Widely used, well tested computing packages, on the other hand, I pretty much trusted. Yes, it is true, that there are tricky algorithms such as integration and differentiation and optimization that are hard to get very right and not all implementations are equal. Some trade accuracy for speed and so on, but I don’t expect anything to collapse catastrophically if thousands of people have been using it for years.

And yet here I was sitting at my keyboard, fuming, because a module I was using presented a strange, extremely unexpected bug. To top it off, the library doesn’t do any fancy computations, doesn’t do any graphics or any user interface stuff. All it does is take tabular data and save it to disk.

The selling point of the software is that it allows you to build a file on disk, many gigabytes in size, much, much larger than your available memory, and still process data from it seamlessly. I’ve used it for a while and it works for me.

Another great thing about the library was that it had an easy way to indicate missing data. It uses something called a ‘NaN’ which expands to Not-a-Number which is a fairly common value we put in our data to say “hey, don’t take this value into account when you do some computation, like summing or multiplying this table of numbers, it’s not really there.”

So, I had this large table full of numbers with a few missing data points, which I had filled with NaNs.

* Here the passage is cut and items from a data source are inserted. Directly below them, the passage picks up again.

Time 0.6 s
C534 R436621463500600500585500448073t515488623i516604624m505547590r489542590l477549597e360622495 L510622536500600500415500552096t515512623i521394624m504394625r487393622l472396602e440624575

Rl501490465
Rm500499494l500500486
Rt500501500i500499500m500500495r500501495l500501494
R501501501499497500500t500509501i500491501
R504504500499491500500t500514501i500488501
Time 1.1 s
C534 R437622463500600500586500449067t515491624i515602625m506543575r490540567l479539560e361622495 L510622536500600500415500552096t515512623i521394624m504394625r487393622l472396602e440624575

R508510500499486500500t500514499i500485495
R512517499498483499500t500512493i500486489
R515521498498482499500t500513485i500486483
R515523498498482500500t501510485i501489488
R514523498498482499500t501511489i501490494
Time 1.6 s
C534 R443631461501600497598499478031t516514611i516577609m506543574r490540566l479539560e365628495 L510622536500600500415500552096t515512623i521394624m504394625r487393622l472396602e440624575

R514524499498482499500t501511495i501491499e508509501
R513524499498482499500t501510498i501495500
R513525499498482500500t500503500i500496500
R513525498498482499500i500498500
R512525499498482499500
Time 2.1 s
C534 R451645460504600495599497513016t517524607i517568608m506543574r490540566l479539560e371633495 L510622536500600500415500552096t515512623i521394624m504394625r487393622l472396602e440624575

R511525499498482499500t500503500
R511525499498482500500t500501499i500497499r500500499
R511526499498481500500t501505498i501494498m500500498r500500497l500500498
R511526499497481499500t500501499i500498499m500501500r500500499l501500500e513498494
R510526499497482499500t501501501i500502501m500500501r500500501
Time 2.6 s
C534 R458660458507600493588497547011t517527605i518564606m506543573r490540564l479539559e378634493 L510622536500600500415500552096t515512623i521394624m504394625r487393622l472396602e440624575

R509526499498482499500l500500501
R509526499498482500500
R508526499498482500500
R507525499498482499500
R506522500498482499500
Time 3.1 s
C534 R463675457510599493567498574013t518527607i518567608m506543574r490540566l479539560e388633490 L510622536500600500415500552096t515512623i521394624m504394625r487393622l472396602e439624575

Say the rows of the table are individual people (my actual case is completely different, but this will do) and the columns are attributes such as height, weight, eye color, zip code and so on.

I was interested in asking questions like “Give me data for all the people who are taller than 5′, have blue eyes and live in zip code 02115”. I took a little chunk of my data, loaded it into memory, asked my questions and got back a list of names. Everything checked out.

So I saved the data to disk and then did the same exact thing, except I used the software’s special ability to pull chunks of data straight from disk. Sometimes I would get sensible answers but sometimes I would get nothing. The software would tell me nobody matched the set of conditions I was asking for, but I knew for a fact that there were people in the database matching the description I had given.

The even odder thing was that if I loaded the file back from disk in its entirety and then asked the questions I got all correct answers.

My first reaction was that I was screwing up somewhere and I had badly formatted my data and when I was saving the data to disk I was causing some strange corruption. I started to take away more and more of my code in an effort to isolate the loose valve, so to speak.

But as the hours went by, I started to decide, that however unlikely, the problem was actually in the other guy’s code. I started to go the other way. I started to build a new example using as little code as I possibly could to try and replicate the problem. Finally I found it. The problem was very very odd and very insidious.

In the table of data, if you had a missing value (a NaN) in the first or second row of  any column the software would behave just fine when the data were all in memory. When, however, you asked the software to process the same data from disk it would return nothing, but only when you asked about that column. If you asked about other columns the software would give the correct answer.

This took up most of my Friday. I wrote in to the person who made the software suggesting it was a bug. They got back to me saying, yep it was a bug, but they knew about it and it was actually a bug in this OTHER software from this other fella that they were using inside their own code.

By this time, I was less angry and more curious. I went over to these other folks and sniffed around a bit and read the thread where this bug was discussed. I couldn’t understand all the details but it seems, that in order to make things work fast, they used a clever algorithm to search for matching data on the data table when it was on disk. This clever algorithm, for all its speed and brilliance, would stumble and fall if the first value in the column it was searching in was not-a-number. Just like that.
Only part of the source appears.